Поезд шел вдоль самого удивительного моря, какое он когда-либо видел; порой наклон вагона создавал ощущение полета в заходящем на посадку самолете: тот же опрокинутый пейзаж за окном, внизу.
— Красиво или нет? — спросил учитель, в чьем обычае было предлагать собеседникам крайние альтернативы: он показывал на берег и море возле Ачи, словно демонстрируя картину, которую только что дописал.
— Прекрасно, — откликнулись все, за исключением Нэнэ, сосредоточенно выковыривавшего булавки, какими прикалываются к подголовникам сидений белые чехлы.
— А Низима на море?
— О нет! — с грустью ответил инженеру синьор Миччике. — Это внутренняя Сицилия, сухая… Но будем справедливы, она по-своему красива, не такой красотой, как эта, от которой дух замирает, а красотой, захватывающей тебя постепенно, в особенности когда ты далеко и тебе ее недостает… Про здешние места легко сказать, что они красивы, любой болван придет в восторг, а у нас, в Низиме, для этого нужно время, голова нужна… Одним словом, совсем другое дело.
— Там есть мафия? — спросил инженер.
— Мафия? — удивился учитель, точно ему задали вопрос, водятся ли у них пингвины. — Какая мафия? Ерунда!
— А это? — Инженер показал ему во вчерашней газете заголовок на четыре колонки «Мафия не хочет плотин».
— Ерунда! — твердо повторил учитель.
Инженер подумал: «Образованный человек, вежливый, солидный, не желает говорить о мафии, более того — удивляется, когда о ней говорят другие, словно этим придают значение пустяку. Дескать, мальчишество, вздор. Теперь я начинаю понимать, что такое мафия, какая это трагедия».
Поезд остановился в Катании.
— Катания, — объявил учитель. — Для нашего поезда это гроб, как пить дать, застрянем. Приехали!
— Я выйду, мне нужно пройтись, — придумал Нэнэ.
— Вагон должны перевести на другой путь, лучше не выходить, — сказал отец.
— Я хочу мороженого, мороженого и печенья, — заявил Нэнэ.
— Я тоже, — присоединился Лулу. — Мороженого и булочку.
Они получили мороженое, печенье и булочку.
— Разве это мороженое? — процедил Нэнэ с отвращением, правда, уже после того как, закапав свой костюмчик, втянул в рот остатки растаявшей массы. — Вот у дона Паскуалино мороженое, это да! Как приедем в Низиму, полный стаканчик возьму.
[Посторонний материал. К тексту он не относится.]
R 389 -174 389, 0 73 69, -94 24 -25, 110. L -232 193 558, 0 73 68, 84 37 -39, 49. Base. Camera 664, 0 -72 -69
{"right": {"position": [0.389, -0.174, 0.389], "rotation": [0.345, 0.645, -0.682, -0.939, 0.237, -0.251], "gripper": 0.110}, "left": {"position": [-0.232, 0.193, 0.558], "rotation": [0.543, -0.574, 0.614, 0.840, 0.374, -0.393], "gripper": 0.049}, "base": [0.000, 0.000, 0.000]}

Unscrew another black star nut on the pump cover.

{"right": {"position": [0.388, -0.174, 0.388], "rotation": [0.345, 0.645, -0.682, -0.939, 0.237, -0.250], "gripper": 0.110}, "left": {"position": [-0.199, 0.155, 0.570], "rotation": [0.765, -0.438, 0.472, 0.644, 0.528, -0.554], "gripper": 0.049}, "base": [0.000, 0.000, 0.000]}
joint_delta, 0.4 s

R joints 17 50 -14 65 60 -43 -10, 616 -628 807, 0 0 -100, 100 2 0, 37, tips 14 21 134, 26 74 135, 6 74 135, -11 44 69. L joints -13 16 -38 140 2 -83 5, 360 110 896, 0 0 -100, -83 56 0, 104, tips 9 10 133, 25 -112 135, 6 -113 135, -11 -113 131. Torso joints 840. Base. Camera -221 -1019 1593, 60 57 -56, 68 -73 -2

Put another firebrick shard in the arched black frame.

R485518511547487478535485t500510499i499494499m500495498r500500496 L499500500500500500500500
— У дона Паскуалино хуже, — возразил Лулу неуверенно, лишь бы не согласиться с братом.
— Ничего ты не понимаешь: тут вода, лимонная кислота и сахар, а у дона Паскуалино — лимонный сок, и еще он добавляет белки, — со знанием дела объяснил Нэнэ.
— Ну что за молодец! — порадовалась синьора Миччике. — Всем интересуется, все ему надо знать…
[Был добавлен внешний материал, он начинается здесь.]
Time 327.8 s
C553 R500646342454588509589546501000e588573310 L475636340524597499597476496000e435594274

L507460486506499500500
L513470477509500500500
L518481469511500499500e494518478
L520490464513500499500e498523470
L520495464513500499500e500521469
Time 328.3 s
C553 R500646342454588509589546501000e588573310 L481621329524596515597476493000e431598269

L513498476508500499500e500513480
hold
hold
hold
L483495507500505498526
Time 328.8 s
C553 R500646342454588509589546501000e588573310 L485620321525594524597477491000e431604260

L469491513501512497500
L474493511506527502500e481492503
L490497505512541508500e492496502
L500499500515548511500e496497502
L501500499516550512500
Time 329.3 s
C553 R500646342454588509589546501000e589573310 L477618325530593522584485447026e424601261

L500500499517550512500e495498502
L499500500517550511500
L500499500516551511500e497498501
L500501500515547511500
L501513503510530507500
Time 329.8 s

— Это тете Терезине все надо знать, а не мне.
— Так вот кто плохо говорит про тетю Терезину, — торжествующе уличил его отец.
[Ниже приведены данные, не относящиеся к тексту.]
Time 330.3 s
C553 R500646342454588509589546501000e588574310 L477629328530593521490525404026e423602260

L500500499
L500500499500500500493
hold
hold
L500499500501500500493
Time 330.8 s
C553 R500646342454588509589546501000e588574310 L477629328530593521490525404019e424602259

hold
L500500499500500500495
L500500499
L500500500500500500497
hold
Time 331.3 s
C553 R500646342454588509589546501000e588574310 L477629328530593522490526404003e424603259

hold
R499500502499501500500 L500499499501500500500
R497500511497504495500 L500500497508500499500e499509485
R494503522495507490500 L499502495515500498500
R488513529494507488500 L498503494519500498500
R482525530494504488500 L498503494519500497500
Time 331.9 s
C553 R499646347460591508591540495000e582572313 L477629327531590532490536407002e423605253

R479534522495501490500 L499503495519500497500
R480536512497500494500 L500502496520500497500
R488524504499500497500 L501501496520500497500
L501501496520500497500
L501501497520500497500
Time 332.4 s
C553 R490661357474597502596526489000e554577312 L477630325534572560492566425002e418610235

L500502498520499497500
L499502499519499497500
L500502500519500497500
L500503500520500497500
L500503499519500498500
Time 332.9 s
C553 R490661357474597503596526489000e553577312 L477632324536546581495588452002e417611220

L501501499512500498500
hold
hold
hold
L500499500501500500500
— Это я от тебя научился, это ты говоришь: «Все ей надо знать, старой ведьме».
Синьор Миччике, положенный на обе лопатки, пригрозил ему увесистой затрещиной. Пропустив угрозу мимо ушей, Нэнэ дал справку для девушки и инженера:
— Тетя Терезина богатая, она завещает нам свою землю, но мне на ее землю…
На этот раз он получил затрещину от матери.
— Тетя Терезина завещает землю мне, — сказал Лулу.
— Довольно! — закричал учитель.
— Тетя Терезина лысая, тетя Терезина в парике, тетя Терезина косоглазая… — пропел Нэнэ.
— Бессовестный! — укорила мать.
— Тетя Терезина больше не даст тебе коржиков, — сказал Лулу.
— Нужны мне ее тухлые коржики! Не напоминай, а то меня стошнит, — и он так правдоподобно изобразил рвотное движение, что заработал новую оплеуху.
Чтобы утешить его, девушка предложила ему прогуляться по коридору. Нэнэ согласился:
— Так будет лучше, все равно здесь ничего умного не услышишь.